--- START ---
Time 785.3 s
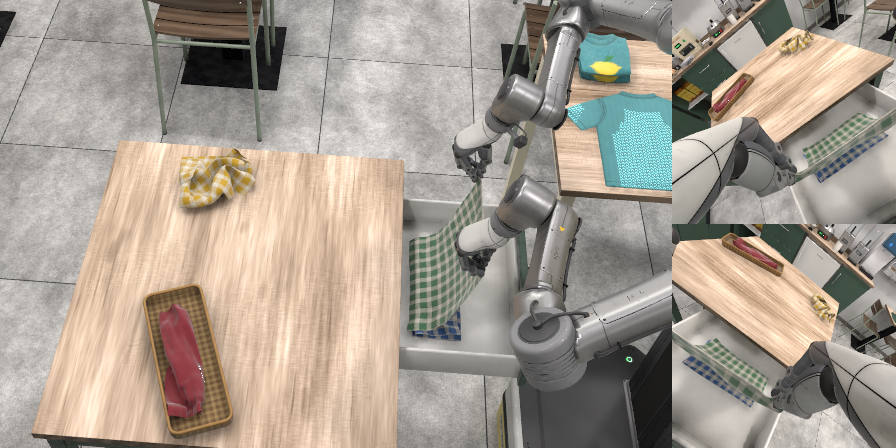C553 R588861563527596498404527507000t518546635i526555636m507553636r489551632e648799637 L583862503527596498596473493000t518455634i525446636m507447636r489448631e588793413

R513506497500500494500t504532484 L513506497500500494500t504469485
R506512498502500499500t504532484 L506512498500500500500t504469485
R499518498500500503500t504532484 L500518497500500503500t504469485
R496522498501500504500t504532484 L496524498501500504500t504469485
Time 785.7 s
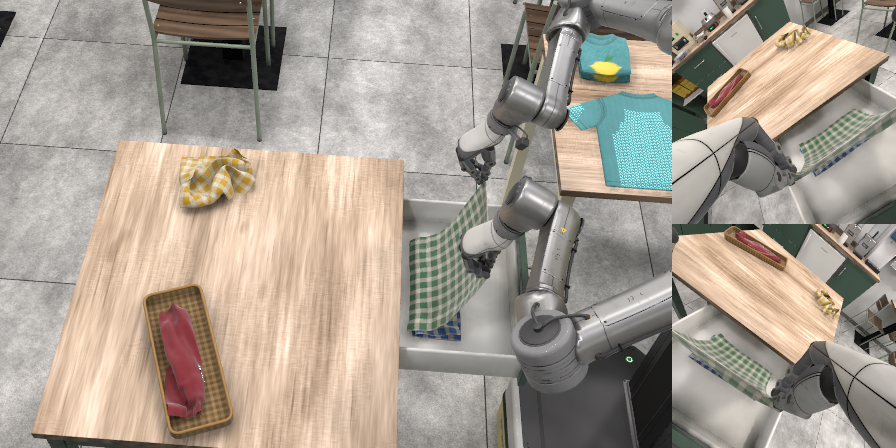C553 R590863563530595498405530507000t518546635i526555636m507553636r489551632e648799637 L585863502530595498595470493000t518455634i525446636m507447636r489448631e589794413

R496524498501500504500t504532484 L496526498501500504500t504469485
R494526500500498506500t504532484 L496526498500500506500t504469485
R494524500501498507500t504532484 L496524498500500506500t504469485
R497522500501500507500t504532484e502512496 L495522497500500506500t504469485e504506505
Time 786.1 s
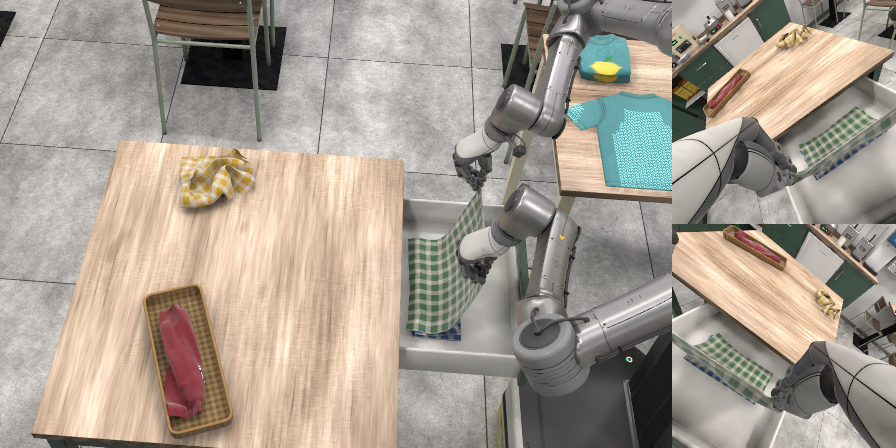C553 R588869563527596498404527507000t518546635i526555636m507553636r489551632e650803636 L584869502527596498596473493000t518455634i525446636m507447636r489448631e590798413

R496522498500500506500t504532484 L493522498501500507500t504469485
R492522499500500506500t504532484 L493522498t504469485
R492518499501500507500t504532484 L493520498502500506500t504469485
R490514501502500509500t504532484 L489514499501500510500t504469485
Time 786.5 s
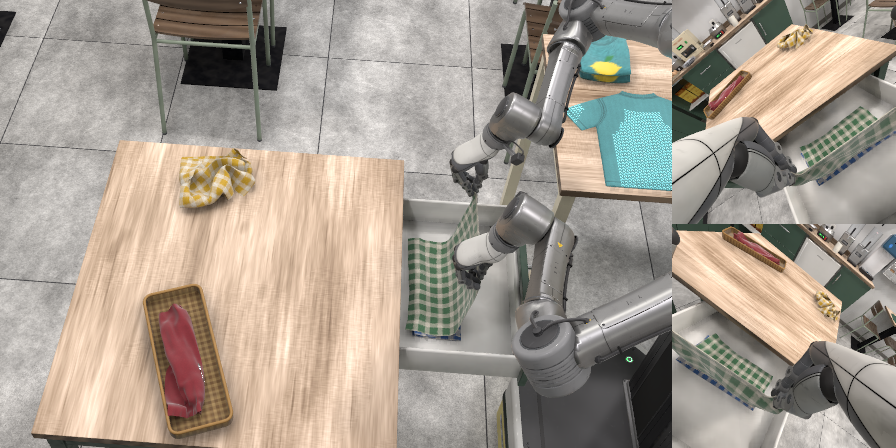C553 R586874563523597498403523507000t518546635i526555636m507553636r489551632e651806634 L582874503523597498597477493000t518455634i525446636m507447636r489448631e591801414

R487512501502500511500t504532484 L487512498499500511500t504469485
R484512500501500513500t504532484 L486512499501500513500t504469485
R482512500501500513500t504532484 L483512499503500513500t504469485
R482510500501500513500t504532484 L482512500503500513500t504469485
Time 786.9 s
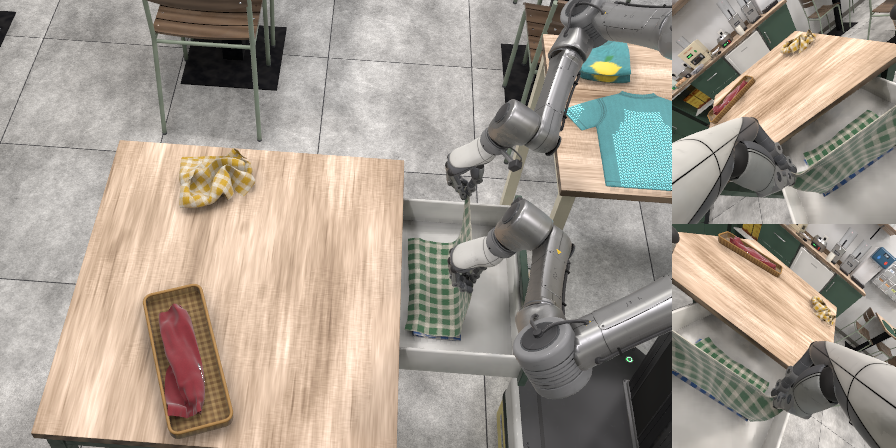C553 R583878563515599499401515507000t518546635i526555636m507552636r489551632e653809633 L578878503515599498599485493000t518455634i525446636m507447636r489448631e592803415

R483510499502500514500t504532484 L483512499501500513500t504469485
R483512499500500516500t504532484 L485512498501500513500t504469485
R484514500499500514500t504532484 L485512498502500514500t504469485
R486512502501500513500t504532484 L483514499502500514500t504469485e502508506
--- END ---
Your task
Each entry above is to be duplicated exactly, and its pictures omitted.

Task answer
Time 785.3 s
C553 R588861563527596498404527507000t518546635i526555636m507553636r489551632e648799637 L583862503527596498596473493000t518455634i525446636m507447636r489448631e588793413

R513506497500500494500t504532484 L513506497500500494500t504469485
R506512498502500499500t504532484 L506512498500500500500t504469485
R499518498500500503500t504532484 L500518497500500503500t504469485
R496522498501500504500t504532484 L496524498501500504500t504469485
Time 785.7 s
C553 R590863563530595498405530507000t518546635i526555636m507553636r489551632e648799637 L585863502530595498595470493000t518455634i525446636m507447636r489448631e589794413

R496524498501500504500t504532484 L496526498501500504500t504469485
R494526500500498506500t504532484 L496526498500500506500t504469485
R494524500501498507500t504532484 L496524498500500506500t504469485
R497522500501500507500t504532484e502512496 L495522497500500506500t504469485e504506505
Time 786.1 s
C553 R588869563527596498404527507000t518546635i526555636m507553636r489551632e650803636 L584869502527596498596473493000t518455634i525446636m507447636r489448631e590798413

R496522498500500506500t504532484 L493522498501500507500t504469485
R492522499500500506500t504532484 L493522498t504469485
R492518499501500507500t504532484 L493520498502500506500t504469485
R490514501502500509500t504532484 L489514499501500510500t504469485
Time 786.5 s
C553 R586874563523597498403523507000t518546635i526555636m507553636r489551632e651806634 L582874503523597498597477493000t518455634i525446636m507447636r489448631e591801414

R487512501502500511500t504532484 L487512498499500511500t504469485
R484512500501500513500t504532484 L486512499501500513500t504469485
R482512500501500513500t504532484 L483512499503500513500t504469485
R482510500501500513500t504532484 L482512500503500513500t504469485
Time 786.9 s
C553 R583878563515599499401515507000t518546635i526555636m507552636r489551632e653809633 L578878503515599498599485493000t518455634i525446636m507447636r489448631e592803415

R483510499502500514500t504532484 L483512499501500513500t504469485
R483512499500500516500t504532484 L485512498501500513500t504469485
R484514500499500514500t504532484 L485512498502500514500t504469485
R486512502501500513500t504532484 L483514499502500514500t504469485e502508506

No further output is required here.